When RTL designers look at lines of Verilog RTL code, they don't see lines, they see structures such as gates, multiplexors adders and flip-flops, and how they are wired together. For instance:

always @(posedge clk) begin
  if(cond)
    res <= a;
  else
    res <= b;
end

In the code above, an RTL designer will immediately vizualize a flip-flop (res), whose input is driven by a multiplexor (because of the if statement). The select pin of the multiplexor is the signal cond, and the inputs of the mux are a and b.

It takes practice to seamlessly convert between Verilog RTL and gate structure, but it's a critical skill to be a good RTL designer.

Assignments inside Always Blocks edit

If a signal is assigned within an always block, it should be assigned for every possible path of that always block. If that is not the case, when the always block executes, simulation will happily preserve the previous value of the signal. Such behavior is not possible with real gates, unles using latches to retain values, which is usually not the intended effect. Therefore, make sure to assign all signals in all branches. It is ok to assign default values early on (using non-blocking assignment) and override them later. Verilog clearly specifies that only the later assignment will win.

Below is an example of incorrect code:

always @(b or c or e or f or cond)
  if(cond)
    a <= b + c; // forgot to assign d in that case
  else
    d <= e + f; // forgot to assign a in that case
end

Blocking vs. Non-Blocking Assignments edit

While not strictly required, a good coding style is to use only blocking assignments for all signals that are used outside an always block, and use non-blocking assignments only for temporary signals that are fully evaluated inside one always block and not used anywhere else.

Consider the code below, where we want to assign the sum of either a+1 or b+1 depending on a condition. We'd rather not infer two adders, but rather infer one multiplexor and one adder.

reg [N-1:0] sum;

always @(posedge clk)
  if(cond)
    sum <= a + 1'b1;
  else
    sum <= b + 1'b1;
end

The use of a temporary signal (tmp), using an assignment statement outside the always block, achieves our goal:

reg [N-1:0] sum;
wire [N-1:0] tmp;

assign tmp = cond ? a : b;

always @(posedge clk)
begin
  sum <= tmp + 1'b1;
end

It is best for RTL design practices to not mix blocking and non-blocking statements inside an always block. Temporary signals can be computed outside an always block or in a separate always block using blocking assignments. There should be no path where they don't get assigned but are used. Notice that tmp needs to be declared as a reg in this alternative RTL code, since it is assigned procedurally (inside an 'always' block).

reg [N-1:0] sum;
reg [N-1:0] tmp;

always @*
   tmp = cond ? a : b;

always @(posedge clk)
begin
  sum <= tmp + 1'b1;
end

Multiple Drivers edit

You can't drive the same signal from multiple always blocks, it would result in multiple drivers trying to write to the same signal, which is not possible (unless you are explicitly generating a tri-state bus). Therefore, a signal can only be driven from one always block. The code below is incorrect because signal foo is driven from two different always blocks:

always @(posedge clk) begin
  if(reset)
    foo <= 1'b0;
end

always @(posedge clk) begin
  if(count)
    foo <= a;
end

Initial Statements and Reset edit

Initial statements are ignored during synthesis, they do not translate into any logic structures. Therefore, RTL code should not contain initial statements.
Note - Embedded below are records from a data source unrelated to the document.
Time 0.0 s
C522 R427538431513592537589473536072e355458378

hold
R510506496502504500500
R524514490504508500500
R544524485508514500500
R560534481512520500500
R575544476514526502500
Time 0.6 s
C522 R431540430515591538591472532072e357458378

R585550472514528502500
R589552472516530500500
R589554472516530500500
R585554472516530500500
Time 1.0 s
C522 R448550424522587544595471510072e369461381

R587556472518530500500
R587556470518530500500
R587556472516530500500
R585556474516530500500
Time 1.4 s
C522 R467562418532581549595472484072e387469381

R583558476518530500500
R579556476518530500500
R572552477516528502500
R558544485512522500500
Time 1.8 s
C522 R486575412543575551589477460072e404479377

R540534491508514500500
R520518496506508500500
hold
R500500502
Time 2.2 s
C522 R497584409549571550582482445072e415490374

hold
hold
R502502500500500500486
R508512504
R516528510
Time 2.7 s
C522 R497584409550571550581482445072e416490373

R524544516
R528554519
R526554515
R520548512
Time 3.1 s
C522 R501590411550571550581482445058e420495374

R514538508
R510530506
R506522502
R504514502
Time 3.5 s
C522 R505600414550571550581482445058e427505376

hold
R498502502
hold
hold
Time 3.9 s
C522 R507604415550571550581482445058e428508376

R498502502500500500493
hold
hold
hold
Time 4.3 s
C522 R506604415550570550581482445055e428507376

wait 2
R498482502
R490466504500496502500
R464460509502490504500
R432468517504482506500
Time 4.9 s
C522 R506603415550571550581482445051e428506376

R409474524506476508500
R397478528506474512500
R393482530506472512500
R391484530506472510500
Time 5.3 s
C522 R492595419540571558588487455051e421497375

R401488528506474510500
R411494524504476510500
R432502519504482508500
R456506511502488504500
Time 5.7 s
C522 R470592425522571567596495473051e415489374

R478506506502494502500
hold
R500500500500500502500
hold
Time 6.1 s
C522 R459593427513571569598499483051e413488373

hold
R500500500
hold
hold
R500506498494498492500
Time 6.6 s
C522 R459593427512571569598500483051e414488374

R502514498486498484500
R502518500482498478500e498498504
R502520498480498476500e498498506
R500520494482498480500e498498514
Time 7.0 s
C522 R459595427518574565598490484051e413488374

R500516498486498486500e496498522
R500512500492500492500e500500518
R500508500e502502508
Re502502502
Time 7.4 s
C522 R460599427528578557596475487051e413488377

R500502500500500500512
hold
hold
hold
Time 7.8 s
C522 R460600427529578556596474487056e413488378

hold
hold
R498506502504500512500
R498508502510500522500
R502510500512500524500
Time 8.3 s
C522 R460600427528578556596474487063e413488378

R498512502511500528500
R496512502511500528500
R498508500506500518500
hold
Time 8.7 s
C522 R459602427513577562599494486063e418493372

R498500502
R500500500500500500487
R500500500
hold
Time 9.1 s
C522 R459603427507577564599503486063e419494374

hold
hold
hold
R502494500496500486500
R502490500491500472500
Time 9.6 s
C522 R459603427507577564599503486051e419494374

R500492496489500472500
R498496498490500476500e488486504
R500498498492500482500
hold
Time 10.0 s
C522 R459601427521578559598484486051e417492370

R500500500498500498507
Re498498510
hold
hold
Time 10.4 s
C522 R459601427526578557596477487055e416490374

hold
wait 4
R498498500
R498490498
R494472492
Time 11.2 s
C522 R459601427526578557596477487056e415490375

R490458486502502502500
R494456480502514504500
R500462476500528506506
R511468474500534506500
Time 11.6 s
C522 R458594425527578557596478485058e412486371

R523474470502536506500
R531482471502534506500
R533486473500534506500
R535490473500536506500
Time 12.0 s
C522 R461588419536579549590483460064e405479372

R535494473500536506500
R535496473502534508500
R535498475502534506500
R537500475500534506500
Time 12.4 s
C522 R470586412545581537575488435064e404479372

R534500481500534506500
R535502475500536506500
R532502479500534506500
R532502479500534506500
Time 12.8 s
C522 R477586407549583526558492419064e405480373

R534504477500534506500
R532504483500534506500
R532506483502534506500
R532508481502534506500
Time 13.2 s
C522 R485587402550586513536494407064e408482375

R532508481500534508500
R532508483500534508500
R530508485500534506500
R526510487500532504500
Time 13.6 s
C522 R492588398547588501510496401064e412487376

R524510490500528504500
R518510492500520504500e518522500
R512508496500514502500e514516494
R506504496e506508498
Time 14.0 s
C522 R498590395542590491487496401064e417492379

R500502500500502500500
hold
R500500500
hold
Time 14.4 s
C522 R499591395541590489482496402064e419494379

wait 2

Typically, all chips have some kind of reset signal or sequence. Use the reset sequence of your chip to reset the values you want, instead of resetting values inside an initial block.

always @(posedge clk) begin
  if(reset) begin
    // Reset all state
    sig1 <= 1'b0;
    sig2 <= 1'b0;
  end else begin
    // Design behavior
  end
end

Incomplete Sensitivity Lists edit

The sensitivity list of a combinational always block must include all the inputs used in that block. If you forget some signals from the sensitivity list, synthesis will silently assume they are included and generate gates. However, the Verilog simulator will respect your incomplete sensitivity list and the simulation behavior will be incorrect. This means that what you think works, based on simulation passing, is actually incorrect (once you synthesize your design).

Here is an example of incorrect code: can you spot which signal is missing from the sensitivity list?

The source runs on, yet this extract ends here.